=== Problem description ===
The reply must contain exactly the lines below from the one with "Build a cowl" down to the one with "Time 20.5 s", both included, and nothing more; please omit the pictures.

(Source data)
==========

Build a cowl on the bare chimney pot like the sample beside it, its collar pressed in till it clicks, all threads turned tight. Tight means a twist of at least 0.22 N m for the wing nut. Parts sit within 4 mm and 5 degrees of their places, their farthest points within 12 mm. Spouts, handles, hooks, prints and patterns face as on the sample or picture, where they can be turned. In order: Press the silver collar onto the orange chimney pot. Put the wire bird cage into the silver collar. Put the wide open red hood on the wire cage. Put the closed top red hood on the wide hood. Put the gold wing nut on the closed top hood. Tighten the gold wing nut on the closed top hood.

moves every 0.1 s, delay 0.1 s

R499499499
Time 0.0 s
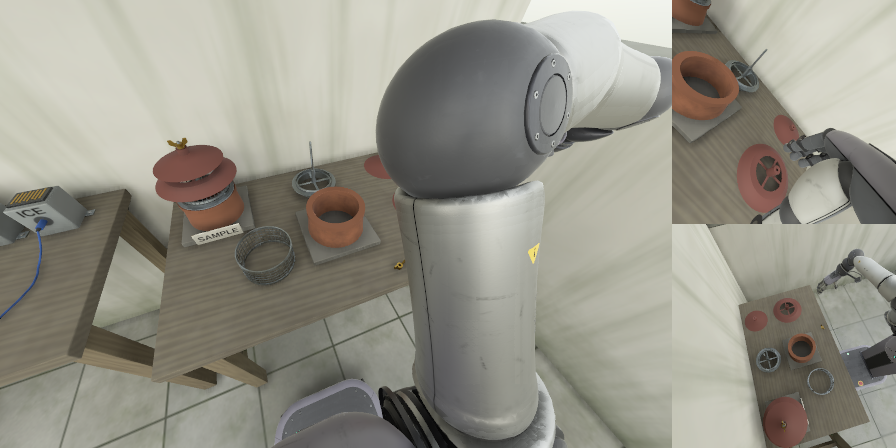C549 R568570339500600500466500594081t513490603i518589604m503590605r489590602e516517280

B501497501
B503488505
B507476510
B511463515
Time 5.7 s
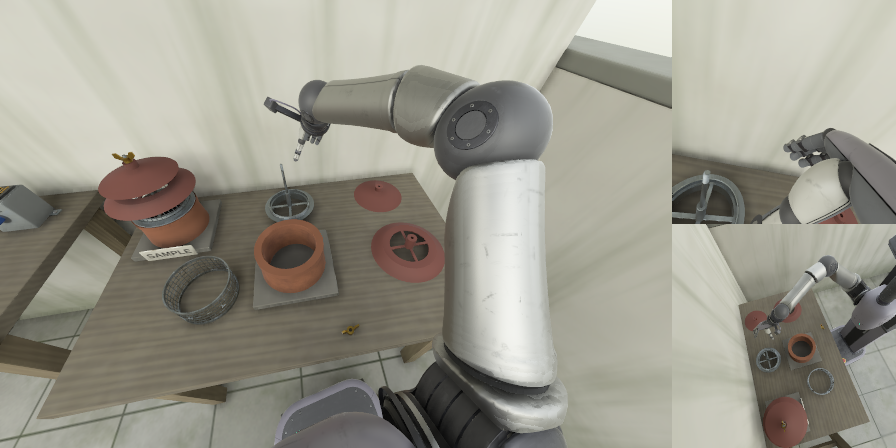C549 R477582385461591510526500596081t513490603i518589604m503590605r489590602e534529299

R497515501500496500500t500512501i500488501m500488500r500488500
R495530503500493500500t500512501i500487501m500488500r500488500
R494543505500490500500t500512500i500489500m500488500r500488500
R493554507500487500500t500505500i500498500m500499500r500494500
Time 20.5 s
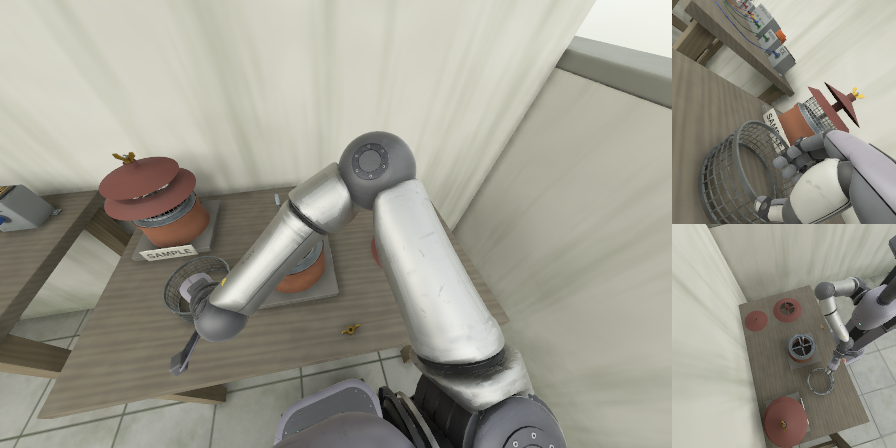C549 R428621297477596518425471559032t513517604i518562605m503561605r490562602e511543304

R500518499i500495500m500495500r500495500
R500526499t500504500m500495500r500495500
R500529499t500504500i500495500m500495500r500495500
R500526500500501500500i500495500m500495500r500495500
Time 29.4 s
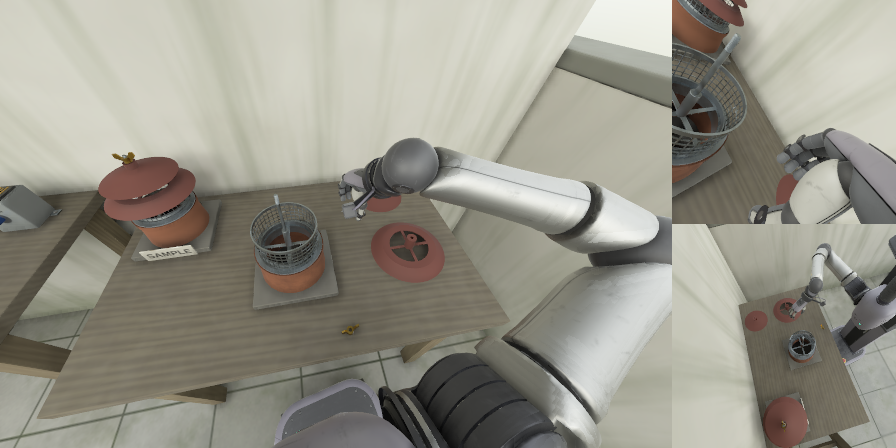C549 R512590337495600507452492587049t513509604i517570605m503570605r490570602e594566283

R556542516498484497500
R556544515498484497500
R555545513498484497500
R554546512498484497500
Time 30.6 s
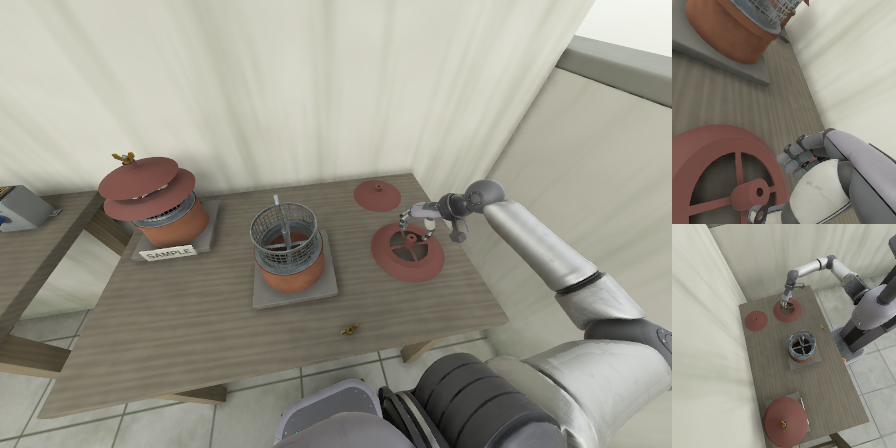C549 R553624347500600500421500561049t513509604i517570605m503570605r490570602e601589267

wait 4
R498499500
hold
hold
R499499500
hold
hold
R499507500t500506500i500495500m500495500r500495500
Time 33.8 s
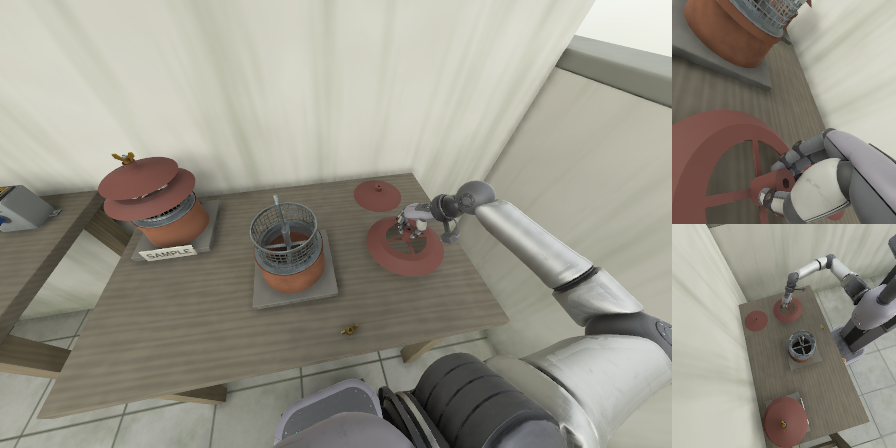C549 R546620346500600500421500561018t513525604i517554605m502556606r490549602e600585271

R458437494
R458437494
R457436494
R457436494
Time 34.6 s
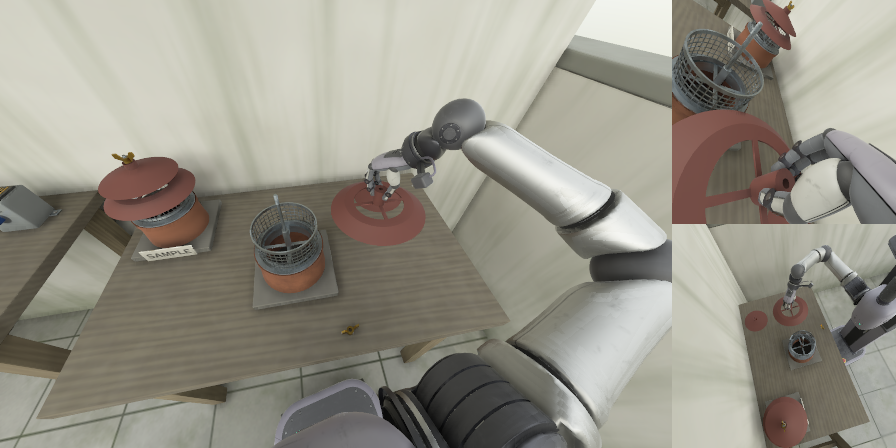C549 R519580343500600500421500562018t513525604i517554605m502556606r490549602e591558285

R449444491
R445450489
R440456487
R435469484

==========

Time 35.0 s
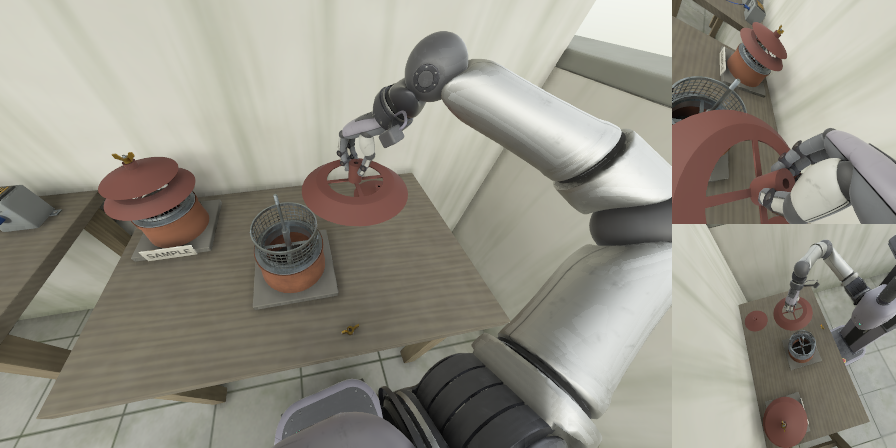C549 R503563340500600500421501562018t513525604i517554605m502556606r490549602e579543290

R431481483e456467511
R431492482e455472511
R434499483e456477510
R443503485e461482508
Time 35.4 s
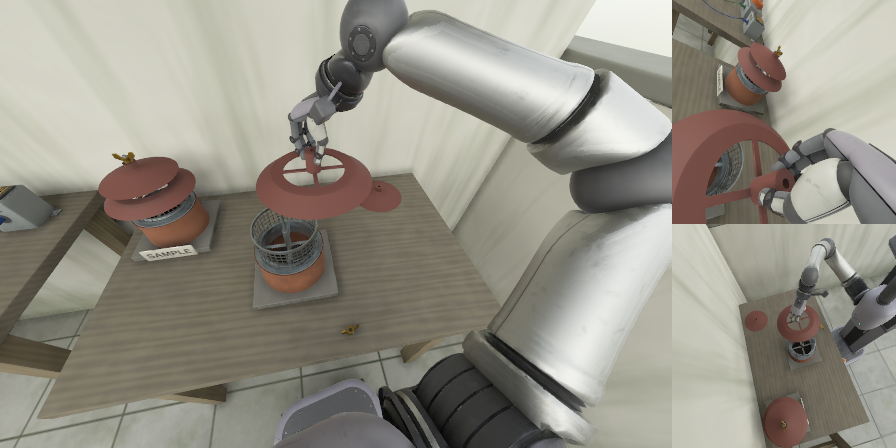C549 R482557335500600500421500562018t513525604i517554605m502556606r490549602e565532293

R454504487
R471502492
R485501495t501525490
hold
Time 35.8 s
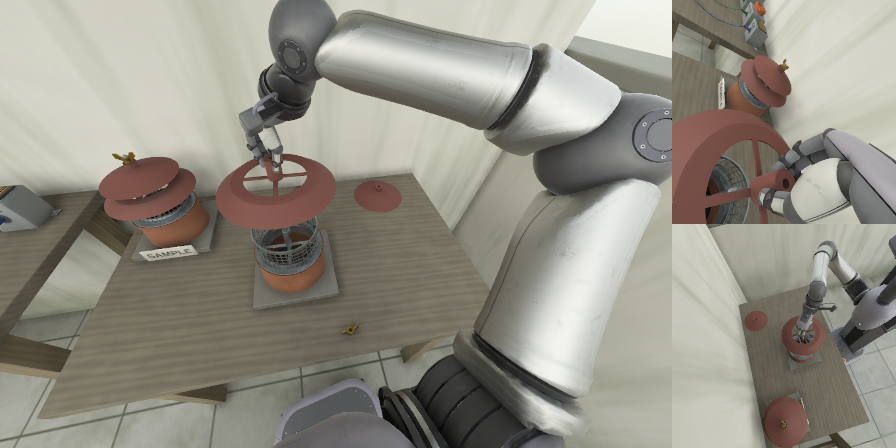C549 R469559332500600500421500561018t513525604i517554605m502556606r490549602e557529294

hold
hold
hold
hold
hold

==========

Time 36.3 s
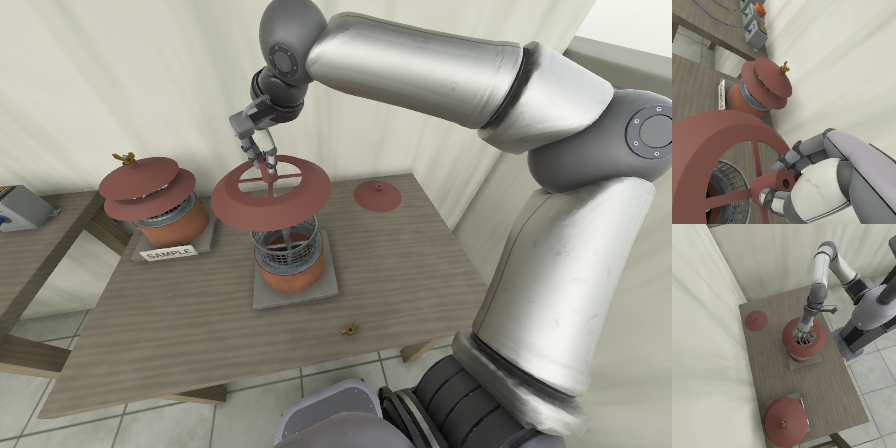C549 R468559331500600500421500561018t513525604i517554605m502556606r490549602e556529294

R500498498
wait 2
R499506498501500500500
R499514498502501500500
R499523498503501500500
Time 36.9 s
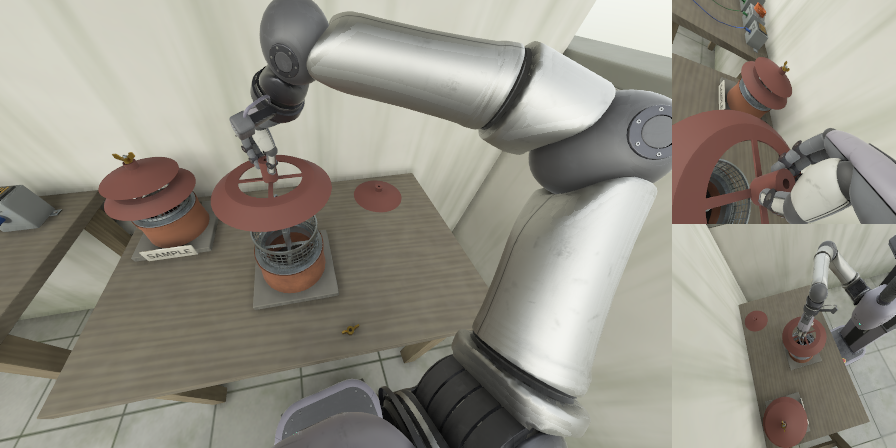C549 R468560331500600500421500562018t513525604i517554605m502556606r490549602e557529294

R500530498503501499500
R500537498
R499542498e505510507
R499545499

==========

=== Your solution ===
Build a cowl on the bare chimney pot like the sample beside it, its collar pressed in till it clicks, all threads turned tight. Tight means a twist of at least 0.22 N m for the wing nut. Parts sit within 4 mm and 5 degrees of their places, their farthest points within 12 mm. Spouts, handles, hooks, prints and patterns face as on the sample or picture, where they can be turned. In order: Press the silver collar onto the orange chimney pot. Put the wire bird cage into the silver collar. Put the wide open red hood on the wire cage. Put the closed top red hood on the wide hood. Put the gold wing nut on the closed top hood. Tighten the gold wing nut on the closed top hood.

moves every 0.1 s, delay 0.1 s

R499499499
Time 0.0 s
C549 R568570339500600500466500594081t513490603i518589604m503590605r489590602e516517280

B501497501
B503488505
B507476510
B511463515
Time 5.7 s
C549 R477582385461591510526500596081t513490603i518589604m503590605r489590602e534529299

R497515501500496500500t500512501i500488501m500488500r500488500
R495530503500493500500t500512501i500487501m500488500r500488500
R494543505500490500500t500512500i500489500m500488500r500488500
R493554507500487500500t500505500i500498500m500499500r500494500
Time 20.5 s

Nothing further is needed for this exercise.